Máquinas mais eficientes, automação, software, inteligência artificial e novos processos produtivos permitem produzir mais utilizando os mesmos recursos.
Portugal continua, contudo, a apresentar dificuldades na transformação do investimento em ganhos de produtividade.
O problema não é apenas investir mais em investigação e desenvolvimento. É também conseguir transformar conhecimento em inovação empresarial e inovação em valor acrescentado.
A ligação entre universidades, centros de investigação e empresas continua, por isso, a ser determinante.
A tecnologia, por si só, também não resolve o problema.
Uma empresa pode ter acesso a inteligência artificial ou a sistemas digitais avançados, mas se não tiver capacidade de gestão para os integrar nos seus processos produtivos, o impacto económico será reduzido.
A produtividade não nasce da tecnologia. Nasce da utilização eficiente da tecnologia.
Capital humano e eficiência
A produtividade depende igualmente das competências disponíveis.
Portugal aumentou significativamente a escolarização da população, mas continua a enfrentar problemas de desadequação entre qualificações e necessidades das empresas.
A OCDE identifica skill mismatches e dificuldades de recrutamento como obstáculos à expansão empresarial e ao crescimento da produtividade.
É necessário, portanto, não apenas aumentar qualificações, mas aproximá-las das necessidades de uma economia em transformação.
Existe ainda uma dimensão menos visível: a eficiência alocativa.
Numa economia eficiente, capital e trabalho devem deslocar-se progressivamente para as empresas mais produtivas.
Quando empresas eficientes encontram obstáculos à expansão ou quando recursos permanecem demasiado tempo em atividades pouco produtivas, a economia perde potencial.
A OCDE identifica precisamente problemas na afetação eficiente dos recursos em Portugal e aponta barreiras regulatórias e administrativas como fatores que podem dificultar o crescimento das empresas mais produtivas.
Produtividade e salários
É aqui que a produtividade ganha uma dimensão social.
Portugal pretende aproximar os salários dos trabalhadores dos níveis praticados nas economias europeias mais desenvolvidas. Esse objetivo é legítimo.
Mas a convergência salarial sustentável depende, em grande medida, da convergência da produtividade.
Não significa que os salários devam esperar passivamente pela produtividade. Significa que aumentos salariais sustentados no longo prazo precisam de ser acompanhados por aumentos do valor produzido por trabalhador.
A equação é simples:
se os custos do trabalho crescem persistentemente mais depressa do que a produtividade, a pressão acaba por surgir nas margens, nos preços, no investimento ou no emprego.
A verdadeira estratégia para aumentar salários passa, portanto, por produzir mais valor por trabalhador.
O verdadeiro desafio português
A produtividade não é apenas uma questão empresarial.
É uma questão de crescimento económico, salários, competitividade e sustentabilidade das próprias finanças públicas.
Com uma população ativa que tenderá a diminuir, Portugal terá cada vez menos margem para crescer através de mais trabalho.
O crescimento futuro terá de depender sobretudo de mais capital por trabalhador, melhor qualificação, inovação, tecnologia, escala empresarial e maior eficiência na utilização dos recursos.

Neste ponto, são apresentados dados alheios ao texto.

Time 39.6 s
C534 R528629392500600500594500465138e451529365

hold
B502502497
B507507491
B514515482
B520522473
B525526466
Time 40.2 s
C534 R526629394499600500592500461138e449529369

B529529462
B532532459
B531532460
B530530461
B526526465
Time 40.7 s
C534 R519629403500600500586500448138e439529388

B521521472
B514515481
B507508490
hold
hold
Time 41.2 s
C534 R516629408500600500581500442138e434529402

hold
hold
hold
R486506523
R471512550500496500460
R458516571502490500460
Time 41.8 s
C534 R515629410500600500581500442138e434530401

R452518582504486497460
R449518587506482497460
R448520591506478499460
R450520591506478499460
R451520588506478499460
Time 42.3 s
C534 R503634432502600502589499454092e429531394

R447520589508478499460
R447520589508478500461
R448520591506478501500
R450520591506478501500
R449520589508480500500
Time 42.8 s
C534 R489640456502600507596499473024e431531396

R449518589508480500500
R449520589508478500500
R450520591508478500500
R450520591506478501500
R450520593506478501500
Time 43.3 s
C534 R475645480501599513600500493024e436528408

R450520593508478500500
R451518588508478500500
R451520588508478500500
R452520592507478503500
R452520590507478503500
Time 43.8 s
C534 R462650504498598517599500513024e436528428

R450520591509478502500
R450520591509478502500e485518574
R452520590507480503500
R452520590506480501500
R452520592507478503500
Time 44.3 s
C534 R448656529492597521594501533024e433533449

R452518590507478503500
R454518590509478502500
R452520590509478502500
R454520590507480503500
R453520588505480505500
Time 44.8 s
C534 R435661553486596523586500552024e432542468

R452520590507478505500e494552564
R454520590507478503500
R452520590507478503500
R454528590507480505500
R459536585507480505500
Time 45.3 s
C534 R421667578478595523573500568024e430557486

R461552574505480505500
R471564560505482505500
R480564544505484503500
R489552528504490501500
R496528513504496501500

Portugal não tem um problema de falta de vontade de trabalhar.
Tem um problema de valor criado por hora trabalhada.
Por isso, a pergunta que deveríamos fazer não é:
“Como podemos trabalhar mais?”
É outra:
“Como podemos produzir mais com cada hora que trabalhamos?”
Porque é na resposta a esta pergunta que estará uma parte decisiva da capacidade de Portugal aumentar salários, melhorar o nível de vida e garantir, no futuro, a sustentabilidade do seu Estado Social.